That actually leads me to my only criticism.  As I said, Norton was in almost every scene, giving the film a first person feel.  We are experiencing the film from Essrog's point of view.  But then there are just a couple of scenes where he isn't there, and we see things from another character's point of view, and because there were only a couple of those thrown in, it was distracting, going from a first person point of view to an omniscient one (you can tell I learned my literary stuff in school).

But that's a minor criticism of a film that is certainly fresh and original.

A private eye with Tourette's Syndrome is an intriguing character.  What might he blurt out at a crucial time in his investigation?  Believe it or not, I actually think about Tourette's from time to time, especially when I am thinking bad thoughts (yes, I do occasionally have bad thoughts, I must admit). What if I couldn't control what I said and said everything I thought, like "What an ugly sweater" or "Geez, who did your hair? Medusa?"  So, I am quite empathetic about the challenges that having Tourette's must pose for someone, not only the physical challenge, but the huge psychological one as well, constantly having to worry about saying something wrong or insulting.  Lionel is continually apologizing for his outbursts, and let me tell you, they are nothing like what I imagine a person could say.  What a terrible burden to carry.  But the film does a good job of showing us someone who is able to operate with Tourette's without turning the character into a stereotype or a joke. Oh, and in Lionel's case, it turns out a certain amount of booze and weed seems to help!

The film also does a good job of showing how the poor are taken advantage of in the interests of "the greater good," the "greater good" being rich white people, something that doesn't seem to have improved much since the 50's.  Perhaps that is part of the message and a metaphor for the Trump era.
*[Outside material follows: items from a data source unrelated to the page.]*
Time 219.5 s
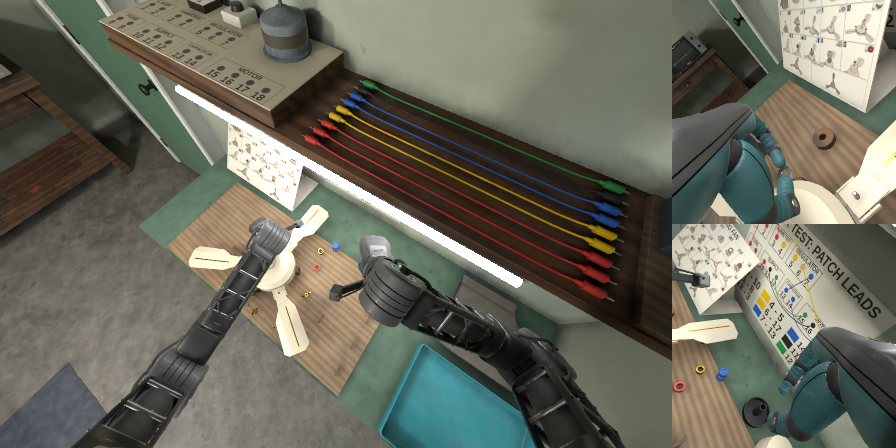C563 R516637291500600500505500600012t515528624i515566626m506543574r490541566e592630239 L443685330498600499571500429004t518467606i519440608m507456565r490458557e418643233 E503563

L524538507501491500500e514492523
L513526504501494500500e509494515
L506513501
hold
Rosy the Reviewer says...if you like film noir, not to be missed!

Harriet  (2019)

Harriet Tubman's escape from slavery and her transformation into one of America's greatest heroes.

Going into this film, I was thinking this was going to be one of those earnest, do-gooder biopics about an American hero that I thought I already knew everything about and to say anything bad about the film would be...well, bad.  
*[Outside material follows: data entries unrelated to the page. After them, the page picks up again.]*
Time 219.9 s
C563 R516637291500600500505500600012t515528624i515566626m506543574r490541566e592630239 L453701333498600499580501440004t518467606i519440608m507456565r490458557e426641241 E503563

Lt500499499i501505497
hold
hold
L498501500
But I was wrong. Yes, this film is earnest, but it's also exciting and inspiring, because it sheds light on one of the most important women in United States history, and, shockingly, this is the first major film about her.  We have all heard of Harriet Tubman, but few of us know all of what she managed to accomplish. In addition to participating in the Underground Railroad and making 13 missions to rescue slaves, she was also a scout and spy for the Union Army during the Civil War, and after the war, was an activist for women's suffrage. She lived to be 91 and was quite a woman and this film does her justice.

Cynthia Erivo plays Harriet, and likewise, even though Erivo's performance as Harriet earned her a Best Actress Oscar nomination, you probably don't know much about her either.  I know I didn't.  But now she seems to be everywhere. She made a big splash at the Academy Awards on the Red Carpet and sang the nominated song "Stand Up (from this film)," which she wrote, and I am currently watching her on the HBO series "The Outsider," playing a role decidedly different from Harriet.  She is a British actress, singer and songwriter, best known for her performance as Celie in the Broadway revival of "The Color Purple" for which she won a Tony.  She also has an Emmy and a Grammy, so she is three-quarters of the way to being an EGOT!  So like Harriet Tubman, she is quite a woman and like the film she did Harriet justice!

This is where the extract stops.